Regardless of what the situation is, you will need to collect strong evidence in order to prove your case in court. If you are unsure of what type of information should be gathered, speak with a worker's compensation attorney in order to avoid getting your claims rejected by a worker's compensation insurance provider. However, generally, you will be safe if you have the following pieces of documentation or information:

  • medical reports documenting the pre-existing condition, the type of treatments or medications that you have taken to ensure a full recovery, and a medical report from a physician documenting how your current work duties are causing your pre-existing injuries to worsen. It is imperative that you can prove how your current work duties are necessary and are contributing to the worsening of your injuries, as this will be the main point of your case.
  • further calculations regarding the additional medication or medical treatments that are required for a full recovery. 
  • accident details if an accident caused a pre-existing condition to worsen. For example, if you have already previously injured your shoulders from participating in a recreational activity, but you were recently injured at the exact same location, thus worsening the injury, you will need to get a witness statement or an accident report detailing what has happened.

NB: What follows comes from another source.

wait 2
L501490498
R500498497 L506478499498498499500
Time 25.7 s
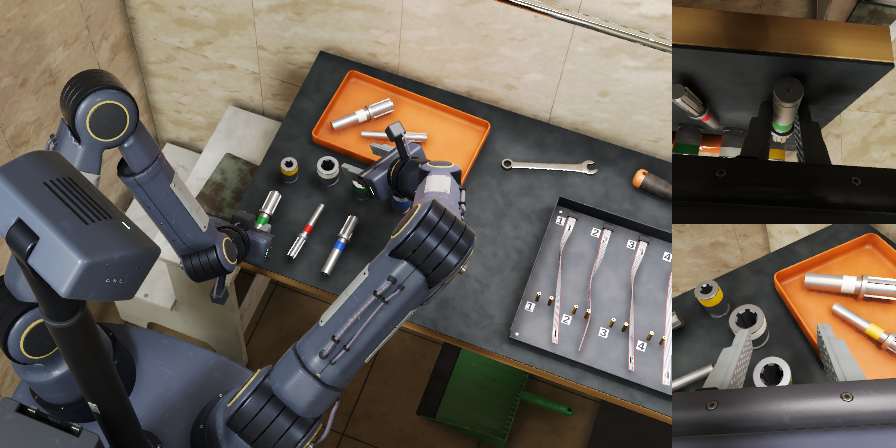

It is crucial that the condition of the injury is explained in detail. Find a doctor who regularly treats injured workers, as they will be more familiar with the entire legal process. It is crucial that the doctor provides information like whether the worsening of the injury is temporary or permanent. If the worsening of a condition is attributable to a new work-related accident or injury, benefits will be paid out. 

Complications That Are Likely To Arise

Collecting evidence may not be enough. Hiring a worker's compensation attorney can really help you get the ball rolling, particularly because there are numerous complications that are likely to arise. The worker's compensation insurance provider may try to prove that:

  • your pre-existing injury is worsening due to natural causes, and has absolutely nothing to do with your work.
  • the injury may have worsened as a result of a non-work related injury.
  • any work-related accidents that have been reported did not contribute to the worsening of the pre-existing injuries.
  • the work-related accidents that have been reported are only partially responsible, and not to the extent that you may be claiming.
  • your pre-existing injuries are not as severe as you may claim.


Hire a worker's compensation attorney to speak on your behalf, and you will find your chances of winning your claim improve greatly. A worker's compensation attorney can provide you with additional insight in regards to how you should approach the situation, the type of compensation that you can expect, and the type of evidence that you will need to bring to court. It is always better to be prepared.